= List of euro mints =

Several mints exist in the eurozone that produce euro coins. Not every eurozone member state has its own mint.

== Austria ==

The Austrian Mint in Vienna produces Austrian euro coins.

== Belgium ==

The Royal Mint of Belgium produced Belgian euro coins until 2017. However, since 2018, Belgian euro coins have been produced by the Royal Dutch Mint in the Netherlands.

== Bulgaria ==

The Bulgarian Mint produces Bulgarian euro coins.

== Croatia ==

The Croatian Mint in Sveta Nedelja produces Croatian euro coins.

== Finland ==

The Mint of Finland, with production facilities in Finland and Germany, mints Finnish euro coins. It has also minted euro coins for Cyprus, Estonia, Greece, Ireland, Luxembourg, and Slovenia.

== France ==

The Monnaie de Paris in Pessac is the exclusive producer of French euro coins. It also mints Monégasque euro coins and alternates with the Spanish Royal Mint for the production of Andorran euro coins. It has also minted Greek euro coins, Luxembourg euro coins, and Maltese euro coins.

== Germany ==

The two mints of the Staatliche Münzen Baden-Württemberg in Stuttgart and Karlsruhe have minted over 40% of the German euro coins in circulation.
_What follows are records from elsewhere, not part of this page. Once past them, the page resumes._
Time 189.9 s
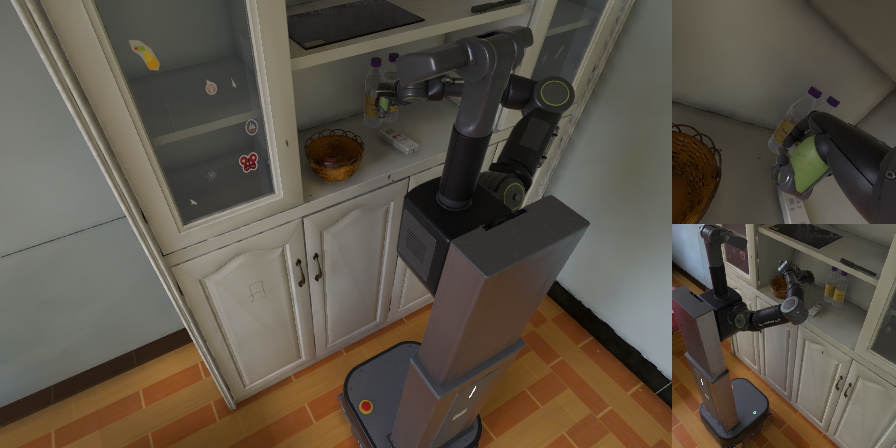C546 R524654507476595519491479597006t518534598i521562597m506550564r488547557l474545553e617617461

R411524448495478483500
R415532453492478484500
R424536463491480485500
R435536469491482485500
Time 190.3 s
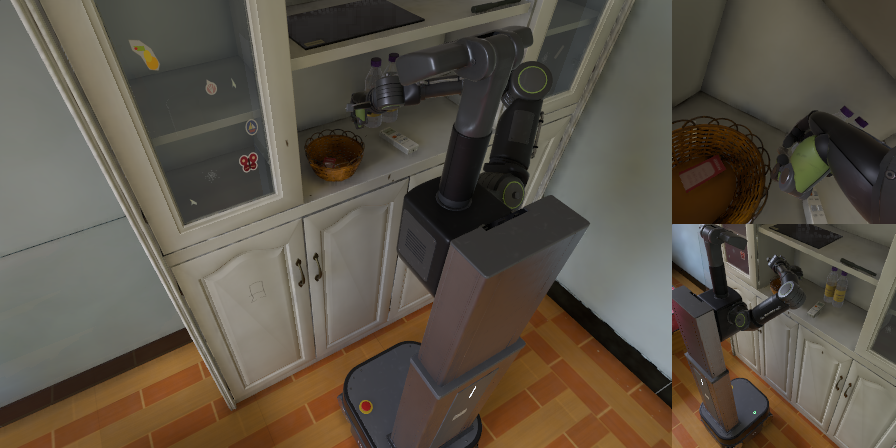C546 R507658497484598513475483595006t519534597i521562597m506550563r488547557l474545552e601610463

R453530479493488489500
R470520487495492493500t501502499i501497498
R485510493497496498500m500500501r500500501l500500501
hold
The Bavarian State Mint in Munich mints about 21% of circulating German euro coins.

The Staatliche Münze Berlin produces about one-fifth of German euro coinage.

The remaining roughly one-fifth of German euro coinage is minted at the Hamburgische Münze in Hamburg.

== Greece ==

The Greek Mint, a facility of the Bank of Greece, produces Greek euro coins. It has also minted Cypriot euro coins.

== Ireland ==

The Irish Mint (Currency Centre) in Sandyford, Dublin strikes the Irish euro coins.

== Italy ==

The Istituto Poligrafico e Zecca dello Stato in Rome mints Italian euro coins, Sammarinese euro coins, and Vatican euro coins.

== Lithuania ==

The Lithuanian Mint in Vilnius mints Lithuanian euro coins.

== Netherlands ==

The Royal Dutch Mint in Utrecht is the sole producer of Dutch euro coins. It also produces Belgian euro coins and has produced some Estonian euro coins, Luxembourg euro coins, Maltese euro coins, and Slovenian euro coins.

== Portugal ==

The Imprensa Nacional-Casa da Moeda in Lisbon mints Portuguese euro coins.

== Slovakia ==

The Kremnica Mint in Kremnica mints Slovak euro coins. It has also produced Slovenian euro coins.

== Spain ==

The Royal Mint in Madrid produces Spanish euro coins. It alternates with the Monnaie de Paris in France for the production of Andorran euro coins. It also minted some early Greek euro coins.